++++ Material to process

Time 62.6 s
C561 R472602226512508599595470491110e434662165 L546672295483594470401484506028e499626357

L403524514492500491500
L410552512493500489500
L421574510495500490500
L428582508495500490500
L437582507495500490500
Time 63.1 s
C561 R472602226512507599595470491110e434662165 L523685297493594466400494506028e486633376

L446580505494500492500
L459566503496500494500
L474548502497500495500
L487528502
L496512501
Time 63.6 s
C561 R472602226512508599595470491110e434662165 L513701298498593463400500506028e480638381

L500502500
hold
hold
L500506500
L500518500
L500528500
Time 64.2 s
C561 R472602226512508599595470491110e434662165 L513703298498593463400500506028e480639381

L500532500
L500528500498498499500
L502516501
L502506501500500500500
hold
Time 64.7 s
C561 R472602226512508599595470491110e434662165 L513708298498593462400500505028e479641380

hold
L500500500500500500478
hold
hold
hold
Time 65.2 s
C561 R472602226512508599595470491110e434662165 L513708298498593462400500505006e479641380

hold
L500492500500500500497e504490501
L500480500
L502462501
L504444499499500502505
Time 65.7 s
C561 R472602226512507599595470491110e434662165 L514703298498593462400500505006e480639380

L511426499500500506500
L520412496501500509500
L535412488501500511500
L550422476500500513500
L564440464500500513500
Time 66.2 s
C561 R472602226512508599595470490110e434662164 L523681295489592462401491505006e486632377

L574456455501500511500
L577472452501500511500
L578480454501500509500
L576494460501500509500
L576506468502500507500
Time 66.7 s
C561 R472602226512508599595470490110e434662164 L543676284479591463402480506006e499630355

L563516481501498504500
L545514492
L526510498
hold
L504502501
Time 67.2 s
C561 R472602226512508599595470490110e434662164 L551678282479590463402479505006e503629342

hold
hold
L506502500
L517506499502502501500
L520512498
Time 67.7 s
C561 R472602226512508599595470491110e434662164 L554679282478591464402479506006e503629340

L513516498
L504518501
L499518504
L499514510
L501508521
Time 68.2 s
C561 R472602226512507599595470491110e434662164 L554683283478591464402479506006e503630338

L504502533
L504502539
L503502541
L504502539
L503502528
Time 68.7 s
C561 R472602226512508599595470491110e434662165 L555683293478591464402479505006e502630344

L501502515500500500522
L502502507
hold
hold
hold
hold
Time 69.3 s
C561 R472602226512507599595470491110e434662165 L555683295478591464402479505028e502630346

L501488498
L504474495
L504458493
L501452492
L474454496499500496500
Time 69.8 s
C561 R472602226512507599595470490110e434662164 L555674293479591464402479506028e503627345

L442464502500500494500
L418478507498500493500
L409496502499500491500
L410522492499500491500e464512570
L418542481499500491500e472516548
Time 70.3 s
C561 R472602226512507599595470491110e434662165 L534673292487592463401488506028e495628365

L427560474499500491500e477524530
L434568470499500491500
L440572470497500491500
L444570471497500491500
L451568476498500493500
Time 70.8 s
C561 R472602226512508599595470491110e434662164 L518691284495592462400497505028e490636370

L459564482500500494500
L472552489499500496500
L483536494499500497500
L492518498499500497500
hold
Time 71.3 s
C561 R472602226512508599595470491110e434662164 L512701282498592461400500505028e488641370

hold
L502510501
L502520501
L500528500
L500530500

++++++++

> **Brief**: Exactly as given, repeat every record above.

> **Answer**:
Time 62.6 s
C561 R472602226512508599595470491110e434662165 L546672295483594470401484506028e499626357

L403524514492500491500
L410552512493500489500
L421574510495500490500
L428582508495500490500
L437582507495500490500
Time 63.1 s
C561 R472602226512507599595470491110e434662165 L523685297493594466400494506028e486633376

L446580505494500492500
L459566503496500494500
L474548502497500495500
L487528502
L496512501
Time 63.6 s
C561 R472602226512508599595470491110e434662165 L513701298498593463400500506028e480638381

L500502500
hold
hold
L500506500
L500518500
L500528500
Time 64.2 s
C561 R472602226512508599595470491110e434662165 L513703298498593463400500506028e480639381

L500532500
L500528500498498499500
L502516501
L502506501500500500500
hold
Time 64.7 s
C561 R472602226512508599595470491110e434662165 L513708298498593462400500505028e479641380

hold
L500500500500500500478
hold
hold
hold
Time 65.2 s
C561 R472602226512508599595470491110e434662165 L513708298498593462400500505006e479641380

hold
L500492500500500500497e504490501
L500480500
L502462501
L504444499499500502505
Time 65.7 s
C561 R472602226512507599595470491110e434662165 L514703298498593462400500505006e480639380

L511426499500500506500
L520412496501500509500
L535412488501500511500
L550422476500500513500
L564440464500500513500
Time 66.2 s
C561 R472602226512508599595470490110e434662164 L523681295489592462401491505006e486632377

L574456455501500511500
L577472452501500511500
L578480454501500509500
L576494460501500509500
L576506468502500507500
Time 66.7 s
C561 R472602226512508599595470490110e434662164 L543676284479591463402480506006e499630355

L563516481501498504500
L545514492
L526510498
hold
L504502501
Time 67.2 s
C561 R472602226512508599595470490110e434662164 L551678282479590463402479505006e503629342

hold
hold
L506502500
L517506499502502501500
L520512498
Time 67.7 s
C561 R472602226512508599595470491110e434662164 L554679282478591464402479506006e503629340

L513516498
L504518501
L499518504
L499514510
L501508521
Time 68.2 s
C561 R472602226512507599595470491110e434662164 L554683283478591464402479506006e503630338

L504502533
L504502539
L503502541
L504502539
L503502528
Time 68.7 s
C561 R472602226512508599595470491110e434662165 L555683293478591464402479505006e502630344

L501502515500500500522
L502502507
hold
hold
hold
hold
Time 69.3 s
C561 R472602226512507599595470491110e434662165 L555683295478591464402479505028e502630346

L501488498
L504474495
L504458493
L501452492
L474454496499500496500
Time 69.8 s
C561 R472602226512507599595470490110e434662164 L555674293479591464402479506028e503627345

L442464502500500494500
L418478507498500493500
L409496502499500491500
L410522492499500491500e464512570
L418542481499500491500e472516548
Time 70.3 s
C561 R472602226512507599595470491110e434662165 L534673292487592463401488506028e495628365

L427560474499500491500e477524530
L434568470499500491500
L440572470497500491500
L444570471497500491500
L451568476498500493500
Time 70.8 s
C561 R472602226512508599595470491110e434662164 L518691284495592462400497505028e490636370

L459564482500500494500
L472552489499500496500
L483536494499500497500
L492518498499500497500
hold
Time 71.3 s
C561 R472602226512508599595470491110e434662164 L512701282498592461400500505028e488641370

hold
L502510501
L502520501
L500528500
L500530500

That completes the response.